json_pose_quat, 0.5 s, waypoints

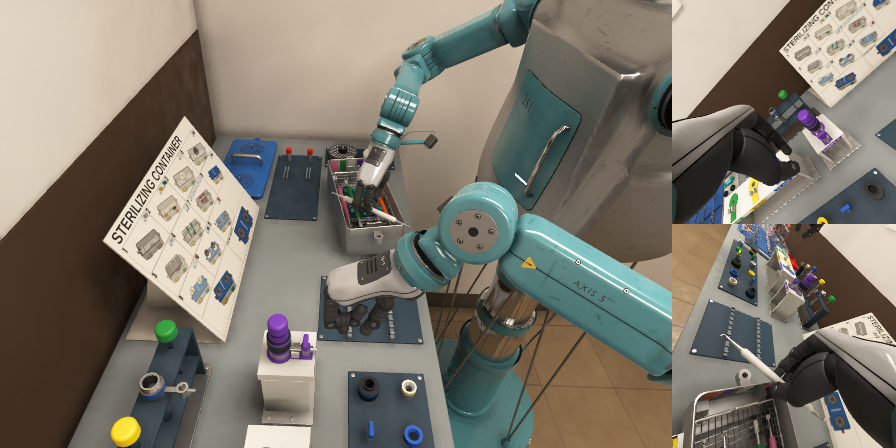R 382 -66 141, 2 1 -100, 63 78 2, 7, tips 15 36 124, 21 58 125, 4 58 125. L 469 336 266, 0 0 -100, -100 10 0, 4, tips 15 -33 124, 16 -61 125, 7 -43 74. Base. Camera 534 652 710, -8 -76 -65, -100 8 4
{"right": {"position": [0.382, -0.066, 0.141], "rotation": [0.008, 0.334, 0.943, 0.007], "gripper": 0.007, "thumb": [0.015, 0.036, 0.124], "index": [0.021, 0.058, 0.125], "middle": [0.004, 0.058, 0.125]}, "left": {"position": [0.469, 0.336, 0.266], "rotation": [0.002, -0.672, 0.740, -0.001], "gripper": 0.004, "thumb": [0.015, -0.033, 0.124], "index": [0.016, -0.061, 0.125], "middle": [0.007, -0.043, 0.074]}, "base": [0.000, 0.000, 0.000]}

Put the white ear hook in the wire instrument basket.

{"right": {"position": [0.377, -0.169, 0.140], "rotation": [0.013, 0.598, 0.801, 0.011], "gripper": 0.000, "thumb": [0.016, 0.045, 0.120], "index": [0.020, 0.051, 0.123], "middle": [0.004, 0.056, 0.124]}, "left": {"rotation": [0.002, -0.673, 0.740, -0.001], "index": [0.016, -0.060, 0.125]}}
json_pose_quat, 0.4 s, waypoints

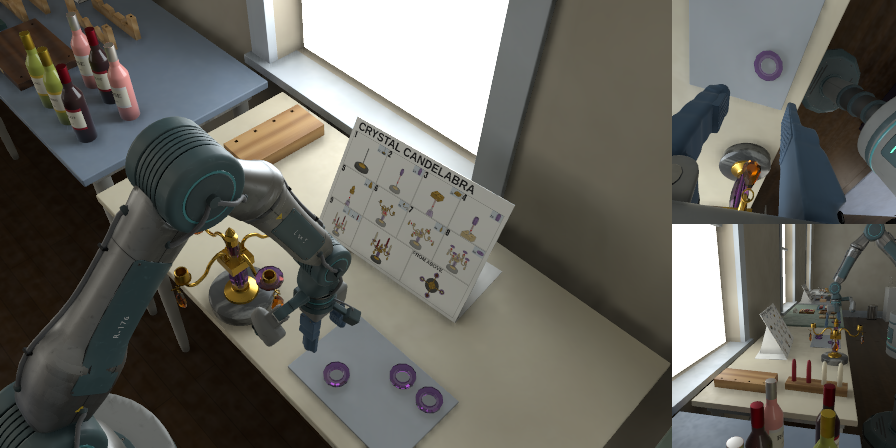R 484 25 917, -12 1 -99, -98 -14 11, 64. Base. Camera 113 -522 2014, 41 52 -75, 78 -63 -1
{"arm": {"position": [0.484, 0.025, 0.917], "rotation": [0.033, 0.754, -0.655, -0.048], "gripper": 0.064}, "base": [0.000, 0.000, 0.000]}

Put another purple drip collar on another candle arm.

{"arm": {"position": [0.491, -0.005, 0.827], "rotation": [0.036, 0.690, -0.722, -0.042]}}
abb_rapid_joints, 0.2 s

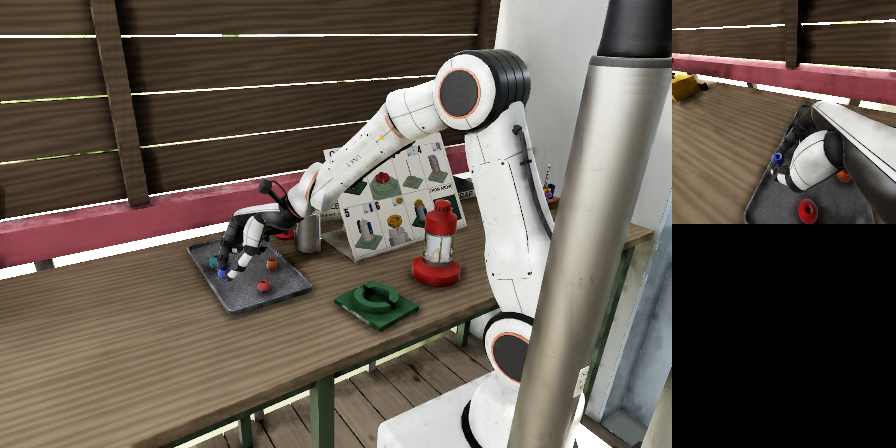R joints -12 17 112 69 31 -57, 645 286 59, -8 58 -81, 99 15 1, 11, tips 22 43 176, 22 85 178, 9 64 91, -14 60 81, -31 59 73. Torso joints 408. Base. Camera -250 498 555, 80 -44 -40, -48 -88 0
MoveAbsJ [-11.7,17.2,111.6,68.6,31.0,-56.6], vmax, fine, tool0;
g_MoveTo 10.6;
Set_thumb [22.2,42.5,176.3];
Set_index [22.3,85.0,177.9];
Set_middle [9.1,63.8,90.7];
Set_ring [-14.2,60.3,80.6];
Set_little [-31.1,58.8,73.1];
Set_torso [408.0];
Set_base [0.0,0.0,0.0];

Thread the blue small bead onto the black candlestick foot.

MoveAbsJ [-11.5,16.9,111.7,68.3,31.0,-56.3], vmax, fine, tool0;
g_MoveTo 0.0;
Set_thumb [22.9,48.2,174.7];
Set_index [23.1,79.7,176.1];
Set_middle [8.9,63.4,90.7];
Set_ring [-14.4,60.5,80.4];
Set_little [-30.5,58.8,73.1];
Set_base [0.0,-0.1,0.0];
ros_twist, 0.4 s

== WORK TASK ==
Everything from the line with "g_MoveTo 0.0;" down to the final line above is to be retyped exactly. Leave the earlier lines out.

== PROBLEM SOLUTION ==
g_MoveTo 0.0;
Set_thumb [22.9,48.2,174.7];
Set_index [23.1,79.7,176.1];
Set_middle [8.9,63.4,90.7];
Set_ring [-14.4,60.5,80.4];
Set_little [-30.5,58.8,73.1];
Set_base [0.0,-0.1,0.0];
ros_twist, 0.4 s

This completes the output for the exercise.